The results of this study must be interpreted in the context of the potential methodological limitations. First, since this was an observational study, it provides only circumstantial evidence for the causal nature of the relationships which we have observed. Second, as is typical of any survey which uses the self-reported data to measure, for example, the adherence to the preventive precautions, there exists the possibility that the reported behaviours may not match the actual clinical practice. The tendency of the respondents to provide socially acceptable answers would usually present a bias against the variability in the reported practices, possibly resulting in an underestimation of the non-adherence.

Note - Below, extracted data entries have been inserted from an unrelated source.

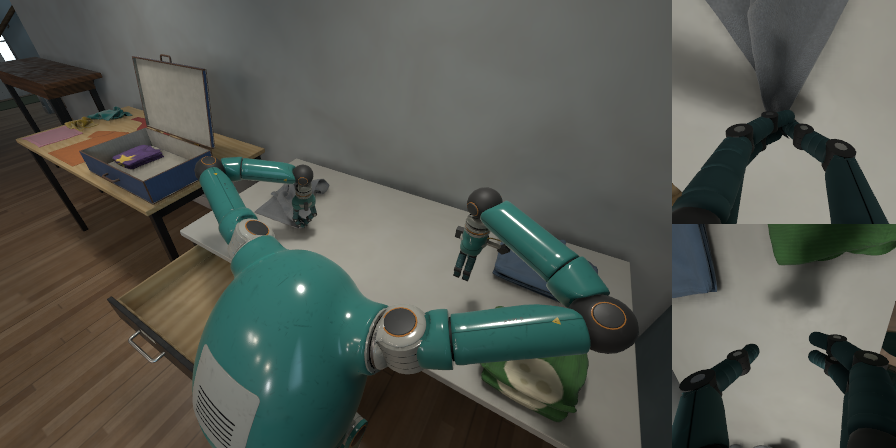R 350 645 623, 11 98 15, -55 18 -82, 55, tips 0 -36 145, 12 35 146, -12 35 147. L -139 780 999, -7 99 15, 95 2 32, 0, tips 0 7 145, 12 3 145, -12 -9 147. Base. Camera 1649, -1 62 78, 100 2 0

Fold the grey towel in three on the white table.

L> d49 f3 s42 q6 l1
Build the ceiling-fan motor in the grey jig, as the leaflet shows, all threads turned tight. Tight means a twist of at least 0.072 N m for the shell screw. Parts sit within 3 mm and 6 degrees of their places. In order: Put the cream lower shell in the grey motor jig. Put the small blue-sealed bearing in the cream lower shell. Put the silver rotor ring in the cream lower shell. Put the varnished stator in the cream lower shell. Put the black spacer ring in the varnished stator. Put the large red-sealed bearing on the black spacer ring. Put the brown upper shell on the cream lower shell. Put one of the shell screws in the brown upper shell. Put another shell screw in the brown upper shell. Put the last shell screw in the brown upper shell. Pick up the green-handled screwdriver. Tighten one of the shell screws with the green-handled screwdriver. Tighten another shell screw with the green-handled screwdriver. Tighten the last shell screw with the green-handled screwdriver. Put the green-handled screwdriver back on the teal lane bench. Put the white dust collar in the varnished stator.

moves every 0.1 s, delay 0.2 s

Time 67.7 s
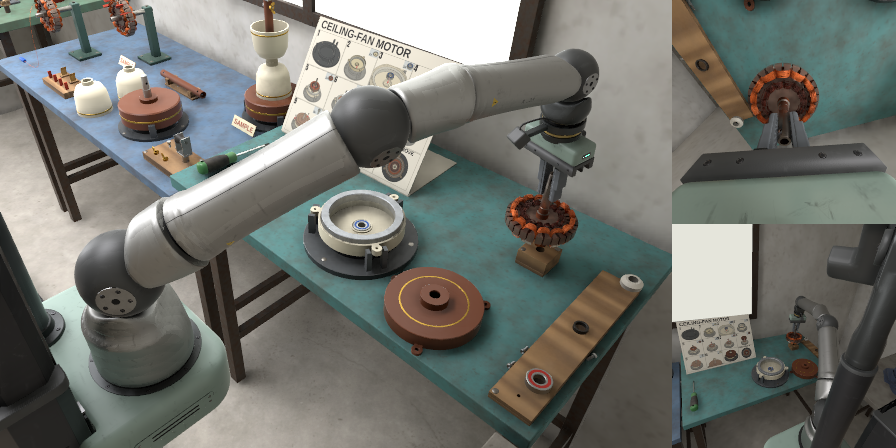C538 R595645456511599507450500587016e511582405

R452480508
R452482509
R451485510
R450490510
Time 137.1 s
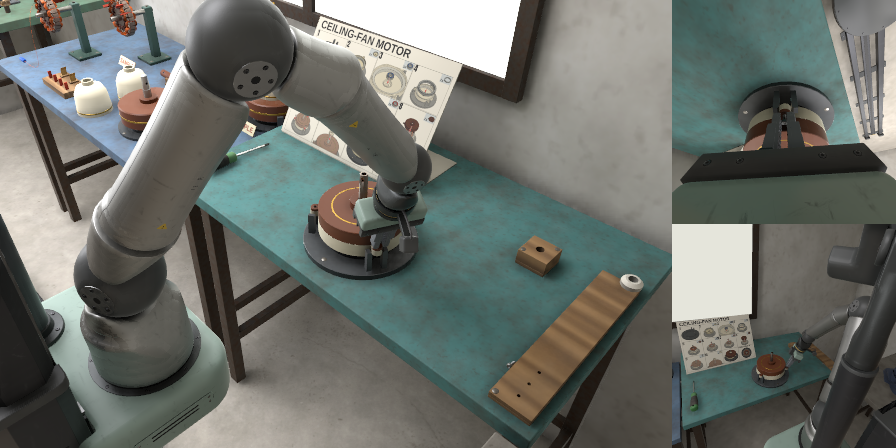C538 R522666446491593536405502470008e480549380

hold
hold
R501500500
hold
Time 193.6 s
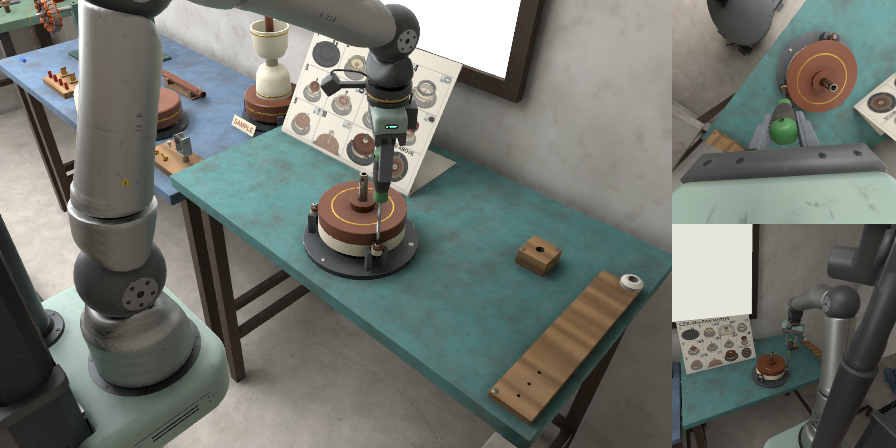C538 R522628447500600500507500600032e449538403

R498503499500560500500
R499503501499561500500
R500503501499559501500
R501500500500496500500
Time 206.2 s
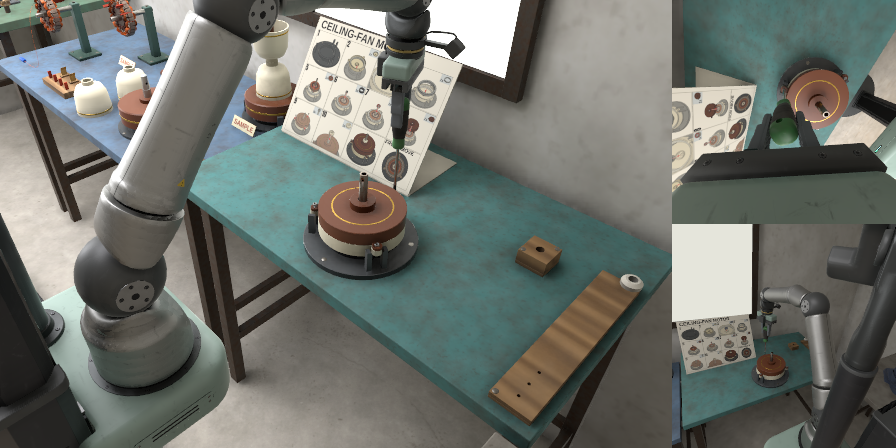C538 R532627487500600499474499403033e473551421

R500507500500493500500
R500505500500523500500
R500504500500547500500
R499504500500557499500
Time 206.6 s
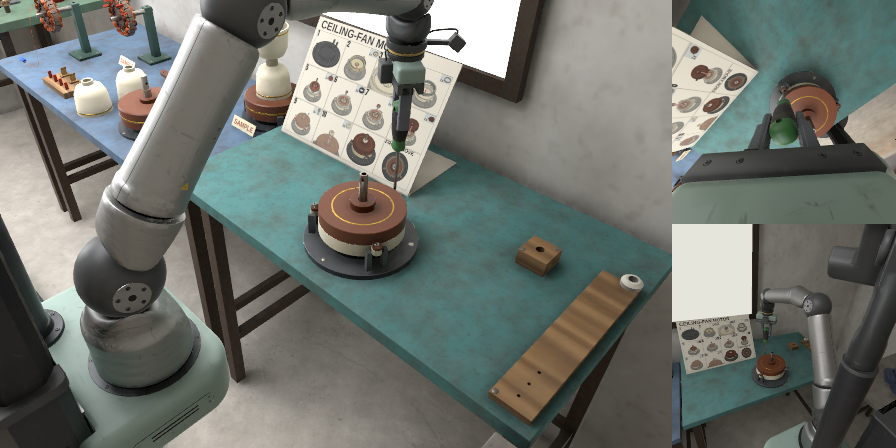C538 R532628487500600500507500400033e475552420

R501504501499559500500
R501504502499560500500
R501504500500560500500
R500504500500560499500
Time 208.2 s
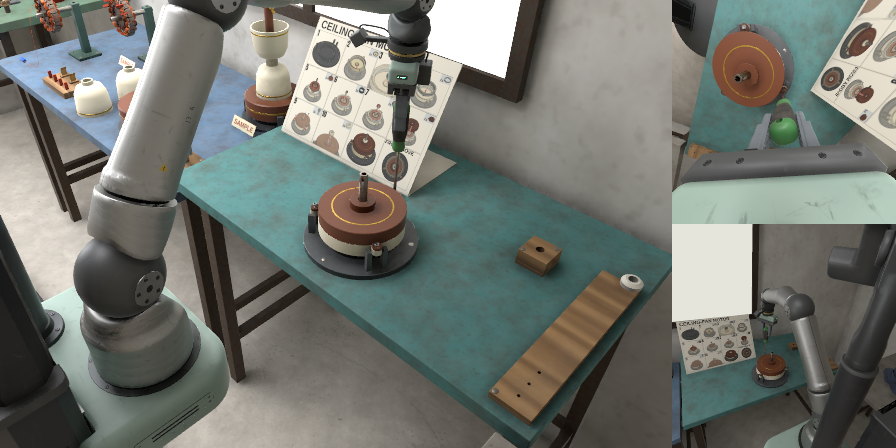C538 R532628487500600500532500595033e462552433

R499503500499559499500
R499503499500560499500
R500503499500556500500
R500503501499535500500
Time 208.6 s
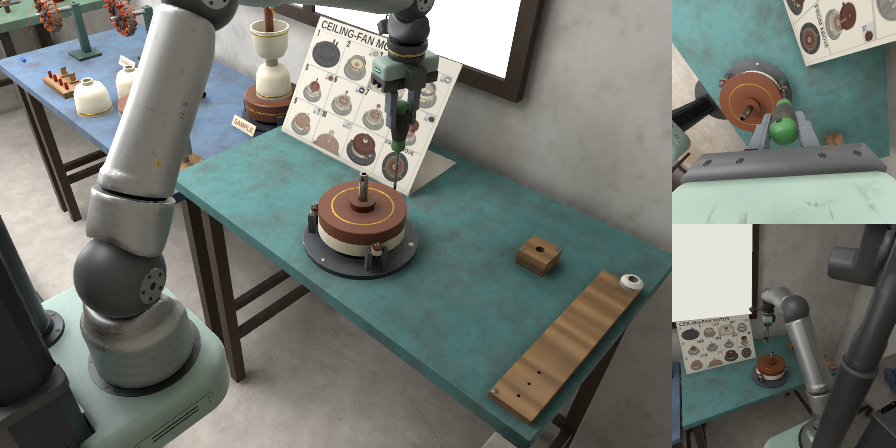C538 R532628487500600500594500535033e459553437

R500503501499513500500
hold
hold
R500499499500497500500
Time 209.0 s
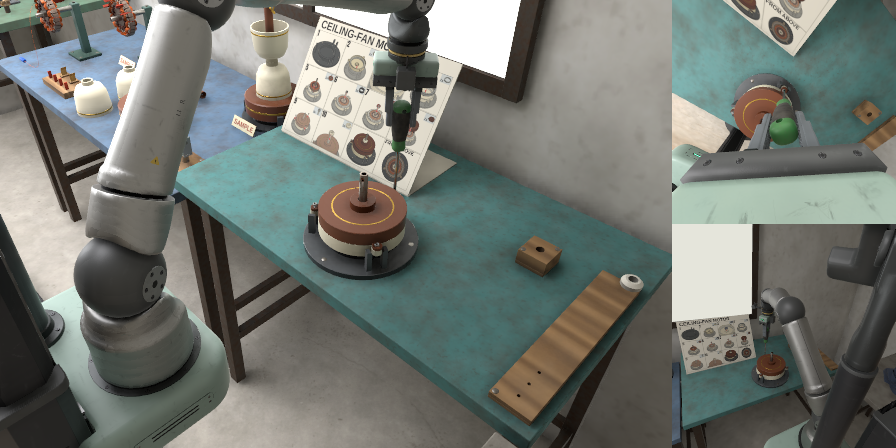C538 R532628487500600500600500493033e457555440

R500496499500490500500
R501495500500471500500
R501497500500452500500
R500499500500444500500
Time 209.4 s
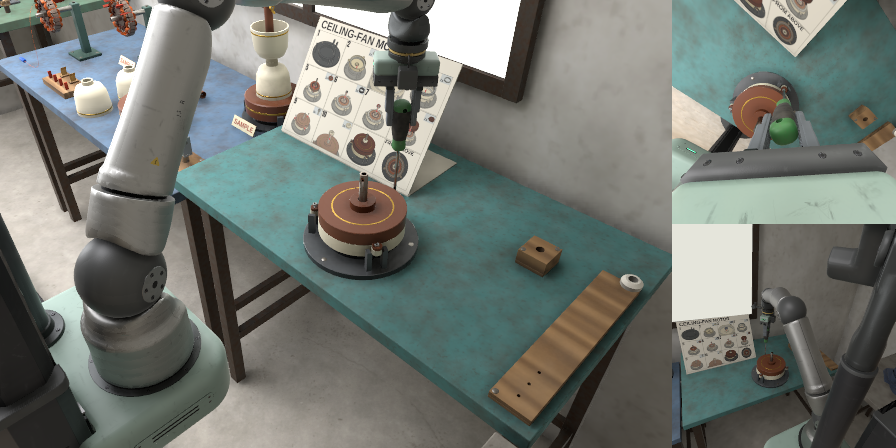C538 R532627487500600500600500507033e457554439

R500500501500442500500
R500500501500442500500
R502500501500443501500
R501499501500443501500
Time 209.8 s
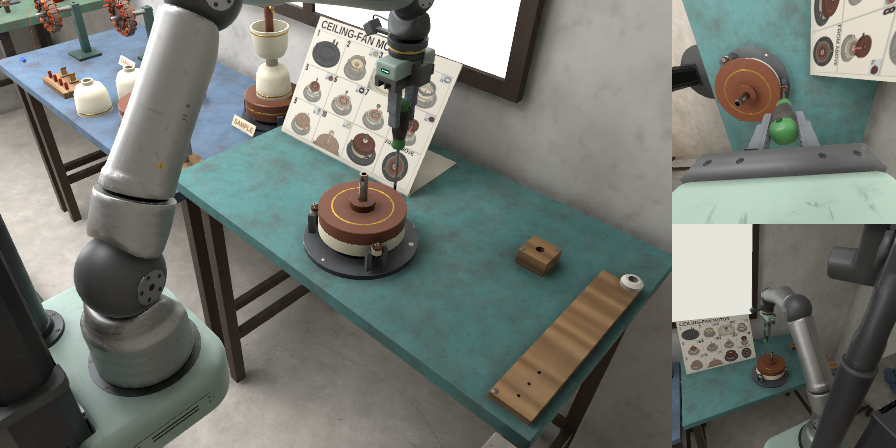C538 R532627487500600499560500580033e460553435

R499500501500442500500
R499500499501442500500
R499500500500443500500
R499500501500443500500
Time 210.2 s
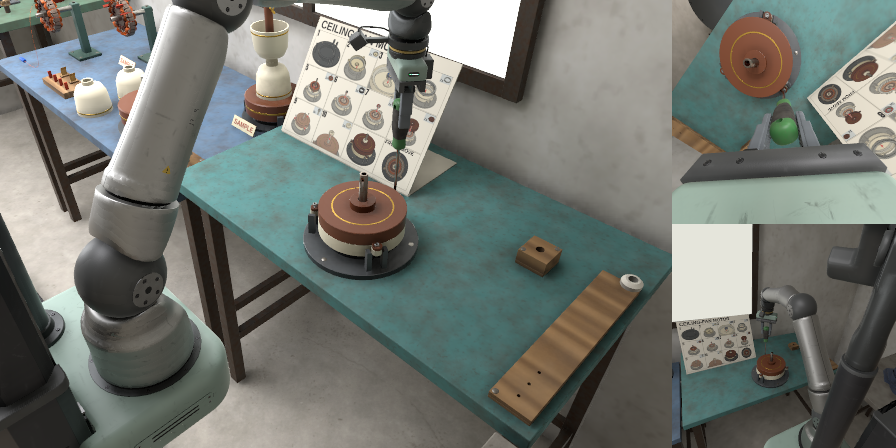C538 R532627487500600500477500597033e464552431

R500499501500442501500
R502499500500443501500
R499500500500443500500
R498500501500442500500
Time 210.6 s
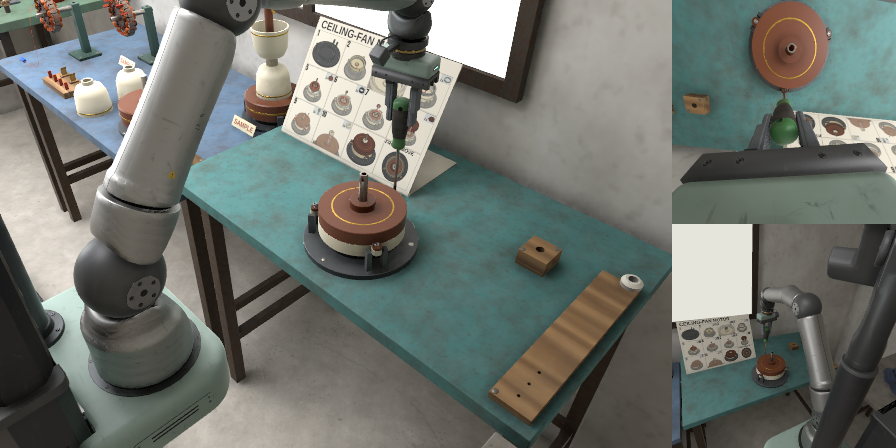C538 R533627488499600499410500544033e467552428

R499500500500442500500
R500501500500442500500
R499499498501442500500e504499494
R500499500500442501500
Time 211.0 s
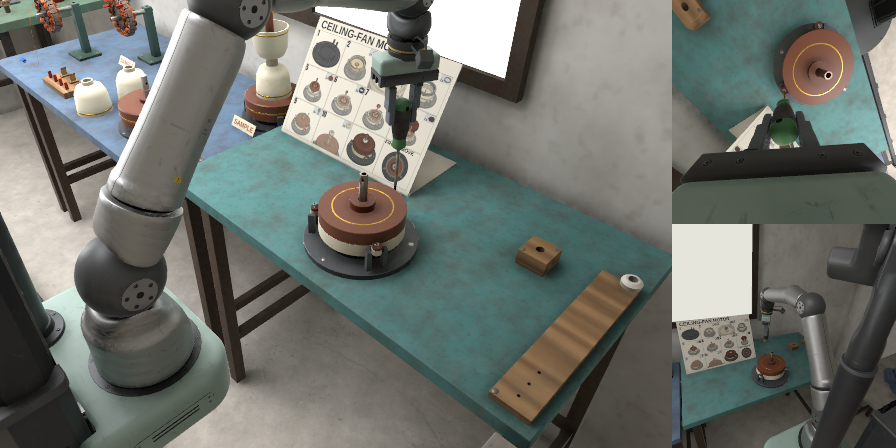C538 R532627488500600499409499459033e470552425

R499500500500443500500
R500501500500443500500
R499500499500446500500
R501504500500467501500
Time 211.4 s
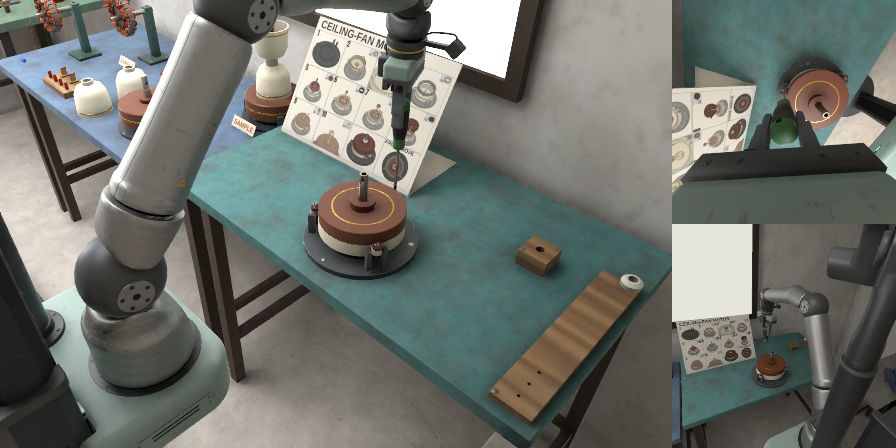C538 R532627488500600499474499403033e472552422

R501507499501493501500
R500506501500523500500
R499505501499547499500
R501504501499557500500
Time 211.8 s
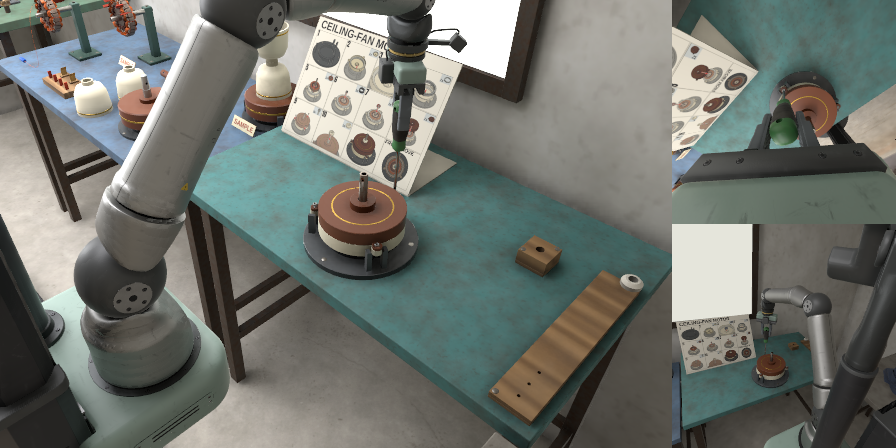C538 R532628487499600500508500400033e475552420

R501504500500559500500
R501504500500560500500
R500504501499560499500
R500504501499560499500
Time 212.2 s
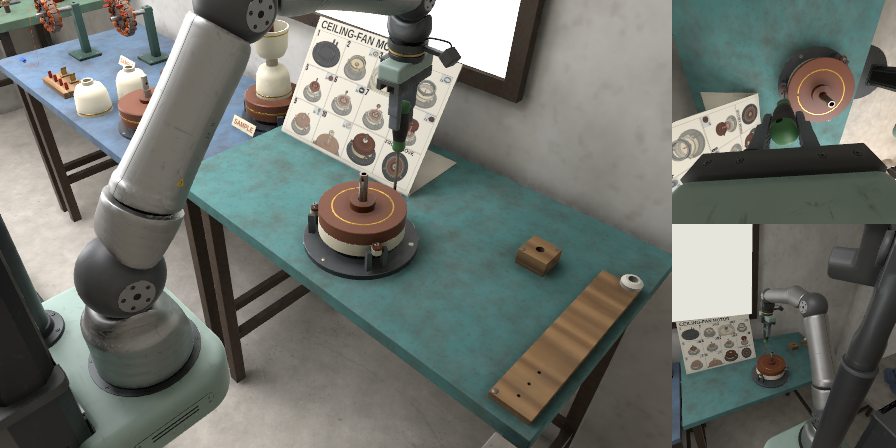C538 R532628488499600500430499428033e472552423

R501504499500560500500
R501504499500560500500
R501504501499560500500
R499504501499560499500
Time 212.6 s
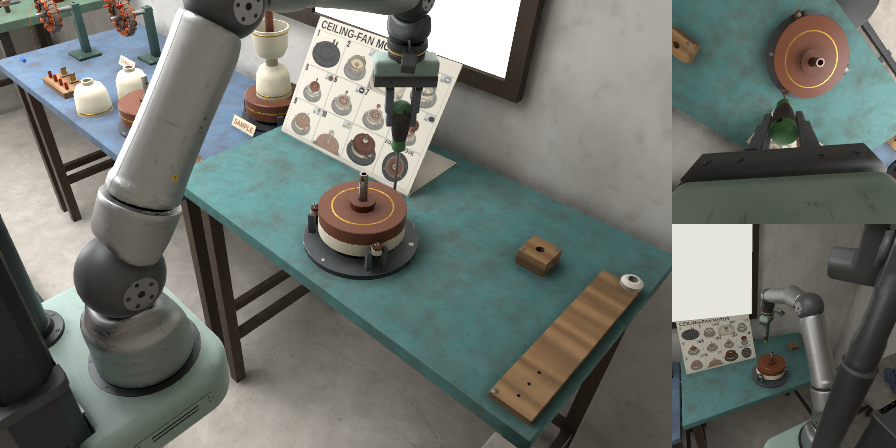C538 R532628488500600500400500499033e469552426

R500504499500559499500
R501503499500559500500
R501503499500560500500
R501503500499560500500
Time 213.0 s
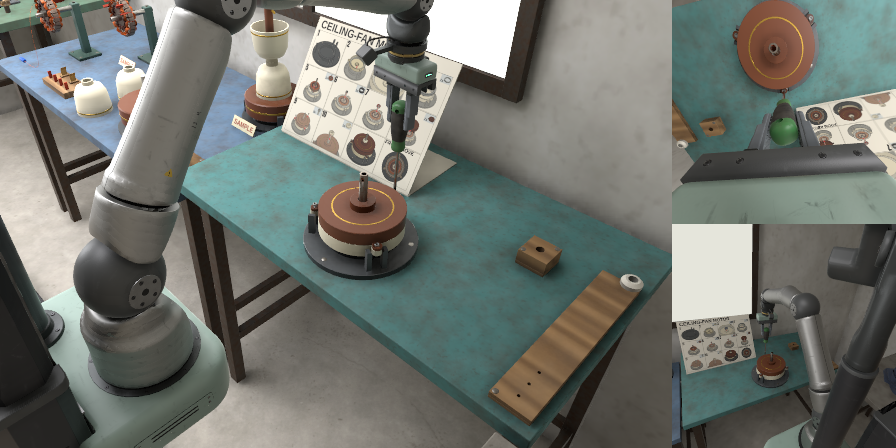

However, the anonymous nature of the questionnaire has minimised this type of information error. Finally, in our survey, we chose a quasi-convenience cohort, although it was randomly selected, of the dentists who attended continuing education courses and academic institutions, and the results may not be generalised to all the dentists nationwide, because those who were sampled may have been more knowledgeable.
In summary, in view of the findings of this study, improving the level of the knowledge and the usage of exfoliative cytology by a population of dentists becomes a very important public health and preventive strategy, along with patient counseling for the reduction of the burden of the disease. Because such an improvement can be gradually achieved, an increased awareness on the role of the oral pathologists as consultants in the clinical practice, needs to be emphasised. This is a pilot study which was conducted on a convenient group of dentists; hence, a further survey on a larger scale, is necessary to assess and implement any measures. An increased awareness on the importance of the role of health care professionals as the communicators of public health messages, should be emphasised, so that appropriate and systematic educational strategies can be implemented quickly. A strategic alliance of the stake holders is proposed: individuals, communities, organizations, corporations and governments to deliver action through the conduction of nationwide surveys, policy development and interventions at individual, community and national levels [20].
Conclusion
This pilot survey identified an existing gap in the knowledge and practices among physicians and dentists and it emphasises the need to increase the numbers of oral cancer detection workshops among the professional groups.